Essentially, she believes it’s a necessary emotion for maintaining our wellbeing - and while we might not need to spring into action to fight lions, tigers and bears in the modern world, anger can alert us to when our emotional boundaries have been crossed.

Are there any potential benefits to taking part in rage rooms or scream clubs?

There’s no doubt screaming can feel good. Much like having a good cry when everything gets a bit too much, my scream session is cathartic and leaves me feeling self-soothed afterwards.

“There is some research from the University of Derby that found that when people experience physical pain, shouting out loud can help to relieve the hurt,” says Semmens-Wheeler, although she adds there’s not enough scientific evidence on rage rooms to back up their benefits. She does, however, add that it could provide short-term stress relief, and some people also believe screaming might trigger endorphins like dopamine, causing a natural high.

“I think these kinds of practices would be of most benefit to people who supress their emotions and struggle to express anger,” she adds. 

“It’s not the healthiest way over the long-term to express emotion, but to be invited to explore these emotions in a way where there won’t be negative consequences, could feel empowering to some.”

Could there be drawbacks to practising these kinds of rage-management practices?

“The idea of catharsis is very popular, and rage rooms are linked to the idea of ‘letting off steam’,” says Dr Sarita Robinson, deputy head of psychology and computer science at University of Central Lancashire (uclan.ac.uk) .

“We intuitively feel that releasing our rage should help us to achieve a sense of balance and allow us to regulate our emotions. However, research in this area has provided mixed findings. In some cases, acting aggressively in order to release negative emotions can actually makes us feel worse.

“In fact, by using a ‘rage room’, you could be conditioning yourself to become aggressive the next time you feel stressed, angry or frustrated.”

Semmens-Wheeler adds: “I think it’s fine as a one-off but it should be seen as a suite of practices to help manage the anger, rather than an end in itself. If you keep practicing rage, it reinforces that behaviour, and I don’t think normalising rage and aggression is necessarily a healthy thing to do.”

For this reason - as well as a lack of empirical evidence - she says she wouldn’t prescribe rage rooms or scream therapy as a form of treatment.

What other ways can people proactively deal with rage and anger?

Experiencing long-term anger isn’t good for either the body or the mind.

Semmens-Wheeler says you need to start looking at the underlying issues that are causing you to feel this way.

Although my scream session felt good, it didn’t necessarily change anything about why I was feeling angry, so it’s easy to see how you can get stuck in a pattern of anger that affects your day-to-day wellbeing.

And if you’re struggling to address what’s actually causing you to feel angry?

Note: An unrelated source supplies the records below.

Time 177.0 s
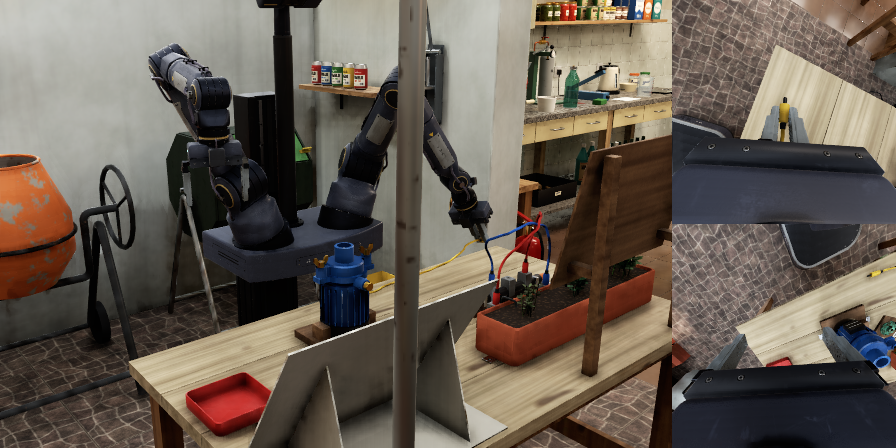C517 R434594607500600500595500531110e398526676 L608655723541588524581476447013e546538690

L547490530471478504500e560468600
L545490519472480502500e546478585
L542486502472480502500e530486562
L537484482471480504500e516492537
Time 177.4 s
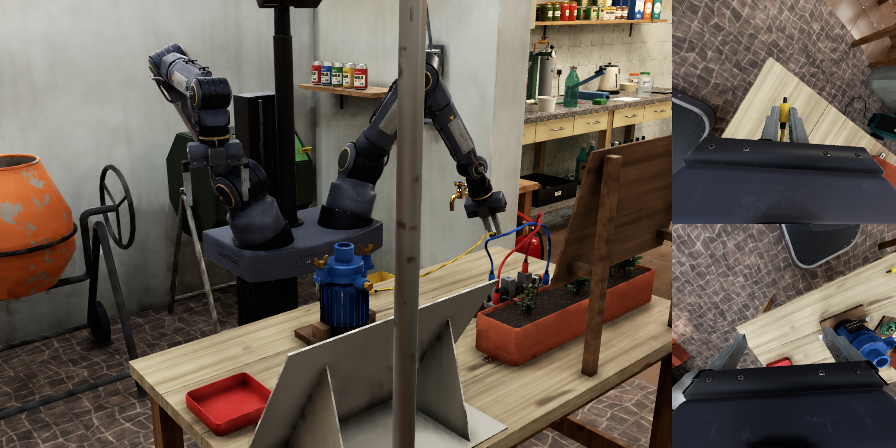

“It might be that you struggle with communication and you need to work with a therapist on speaking about your feelings, so I’d advise speaking to your GP,” says Semmens-Wheeler.

“Through practising things like mindfulness, you can become aware of the triggers that are causing these repeated episodes of anger, which is a better long-term strategy for managing it.”

Robinson agrees. “Rather than using rage rooms as a way to deal with rage and anger, people would benefit more from learning how to self-calm in a constructive way - for example, through meditation, distracting yourself with other activities, or through active problem-solving.”

By taking part in so-called primal scream therapy, we can revisit and release these pent up emotions through giving voice to them.